I need to refactor existing abstract class to implement Dependency Injection, but this class has two constructors that takes other parameters.

public abstract class MyClassBase
{
    MyClassBase(int settingId)
    {
        _settingId = settingId;
    }

    MyClassBase(Setting setting)
    {
        _setting = setting;
    }
    ...
}

I need to inject some interfaces and avoid passing any other parameter like "settingId" and "Setting" in constructor. So my idea is to create two methods to setup these parameters once we create the instance of this class.

public abstract class MyClassBase
{
    private readonly IOneService _oneService;
    private readonly ITwoService _twoService;

    MyClassBase(IOneService oneService, ITwoService twoService)
    {
        _oneService = oneService;
        _twoService = twoService;
    }

    protected void SetupSetting(int settingId)
    {
        _settingId = settingId;
    }

    protected void SetupSetting(Setting setting)
    {
        _setting = setting;
    }

    protected Setting Setting
    {
        get 
        {
            if(_setting == null)
            {
                _setting = _oneService.getSettingById(_settingId);
            }

            return _setting;
        }
    }  
}

But it does not look as a proper solution, because if developer forget to run one of these methods just after instance creation we can get an exception(object not set to reference...) in future. How should I do it properly?

Upvotes: 2

Views: 652

Answers (2)

Steven
Steven

Reputation: 172865

Your injectables should have just one constructor. Having multiple constructors is an anti-pattern. Everything that the class requires to run must be passed in through the constructor; constructing the object using multiple steps leads to temporal coupling, which is a design smell.

So in general, I agree with @realnero's solution, although abstracting the Settings object with an interface might not be useful. Interfaces are meant to abstract behaviour, but such settings object will typically only contain data, no behaviour. Adding an abstraction will therefore not work.

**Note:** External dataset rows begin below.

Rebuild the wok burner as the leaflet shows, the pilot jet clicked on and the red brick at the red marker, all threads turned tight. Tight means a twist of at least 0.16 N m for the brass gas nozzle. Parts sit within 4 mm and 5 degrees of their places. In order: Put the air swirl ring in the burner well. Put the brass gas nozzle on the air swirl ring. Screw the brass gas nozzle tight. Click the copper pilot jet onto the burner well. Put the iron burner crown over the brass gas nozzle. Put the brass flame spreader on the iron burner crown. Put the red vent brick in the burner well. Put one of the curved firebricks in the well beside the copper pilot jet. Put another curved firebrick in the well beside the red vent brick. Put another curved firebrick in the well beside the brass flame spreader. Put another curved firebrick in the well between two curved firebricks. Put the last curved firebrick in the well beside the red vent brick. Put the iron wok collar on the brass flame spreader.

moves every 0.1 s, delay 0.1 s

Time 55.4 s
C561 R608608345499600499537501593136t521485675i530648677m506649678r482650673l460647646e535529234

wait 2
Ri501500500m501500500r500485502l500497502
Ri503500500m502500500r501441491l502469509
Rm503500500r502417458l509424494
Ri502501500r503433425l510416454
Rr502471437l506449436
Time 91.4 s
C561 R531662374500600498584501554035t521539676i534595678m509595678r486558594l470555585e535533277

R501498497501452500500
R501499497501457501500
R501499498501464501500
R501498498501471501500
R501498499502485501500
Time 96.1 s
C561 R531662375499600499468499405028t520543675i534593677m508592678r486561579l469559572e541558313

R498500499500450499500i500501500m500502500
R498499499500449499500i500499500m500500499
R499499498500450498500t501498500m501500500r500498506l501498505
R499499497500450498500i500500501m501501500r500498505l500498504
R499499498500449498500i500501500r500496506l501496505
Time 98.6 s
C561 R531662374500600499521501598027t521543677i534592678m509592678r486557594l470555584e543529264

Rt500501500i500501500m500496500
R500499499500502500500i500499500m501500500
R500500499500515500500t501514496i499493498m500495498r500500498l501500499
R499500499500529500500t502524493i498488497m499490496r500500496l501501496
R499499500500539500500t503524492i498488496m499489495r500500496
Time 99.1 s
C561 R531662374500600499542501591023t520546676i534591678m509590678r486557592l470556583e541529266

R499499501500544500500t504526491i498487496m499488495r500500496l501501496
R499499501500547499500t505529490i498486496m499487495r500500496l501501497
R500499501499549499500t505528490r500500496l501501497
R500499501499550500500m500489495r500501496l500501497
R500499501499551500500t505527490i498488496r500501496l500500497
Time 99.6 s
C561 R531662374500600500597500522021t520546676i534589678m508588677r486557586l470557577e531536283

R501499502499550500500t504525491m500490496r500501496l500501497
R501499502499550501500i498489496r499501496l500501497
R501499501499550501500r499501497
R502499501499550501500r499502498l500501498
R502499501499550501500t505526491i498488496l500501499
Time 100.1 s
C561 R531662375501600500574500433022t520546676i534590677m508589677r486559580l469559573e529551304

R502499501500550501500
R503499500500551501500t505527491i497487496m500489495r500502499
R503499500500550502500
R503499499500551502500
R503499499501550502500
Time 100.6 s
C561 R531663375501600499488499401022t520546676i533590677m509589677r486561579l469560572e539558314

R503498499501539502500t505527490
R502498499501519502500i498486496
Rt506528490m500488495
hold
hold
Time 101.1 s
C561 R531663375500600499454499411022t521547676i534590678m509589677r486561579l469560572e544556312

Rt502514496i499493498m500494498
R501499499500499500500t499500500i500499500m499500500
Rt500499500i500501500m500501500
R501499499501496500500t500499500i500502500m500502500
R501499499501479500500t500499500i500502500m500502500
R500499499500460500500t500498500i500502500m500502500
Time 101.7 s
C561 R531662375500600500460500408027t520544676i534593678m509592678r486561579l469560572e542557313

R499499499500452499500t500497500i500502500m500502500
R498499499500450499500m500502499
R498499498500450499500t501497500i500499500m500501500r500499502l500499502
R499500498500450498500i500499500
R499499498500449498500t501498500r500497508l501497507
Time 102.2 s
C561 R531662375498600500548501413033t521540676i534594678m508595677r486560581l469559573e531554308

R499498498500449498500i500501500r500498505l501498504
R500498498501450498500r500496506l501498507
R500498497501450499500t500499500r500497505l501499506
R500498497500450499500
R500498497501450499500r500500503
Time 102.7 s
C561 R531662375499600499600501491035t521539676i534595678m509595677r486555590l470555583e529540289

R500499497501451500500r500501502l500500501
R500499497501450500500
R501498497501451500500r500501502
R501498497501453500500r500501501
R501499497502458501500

Although injecting a Settings object can be fine, such object is often misused. You should not pass in more into the constructor than such class directly needs itself. If the Settings object contains values for the whole application, it will become unclear what values such class needs. It will also cause you to change the Settings object every time the configuration changes and there will be many consumers depending on this ever growing Settings class.

These settings classes are often used to dispatch to the configuration file. In other words, when a consumer asks for a value from the Settings class, it queries the configuration file. This results in a configuration file that is read lazily. This makes it really easy for an application to fail at runtime, because of typos in the configuration file. Instead you rather want the application to fail directly at start up (fail fast).

So instead, you should just inject the configuration values that such component needs and those values should be read from the configuration file at application start up. This allows the application to fail fast when the config is incorrect, makes it very clear what the component requires and prevents you from having central configuration classes where the whole application depends upon.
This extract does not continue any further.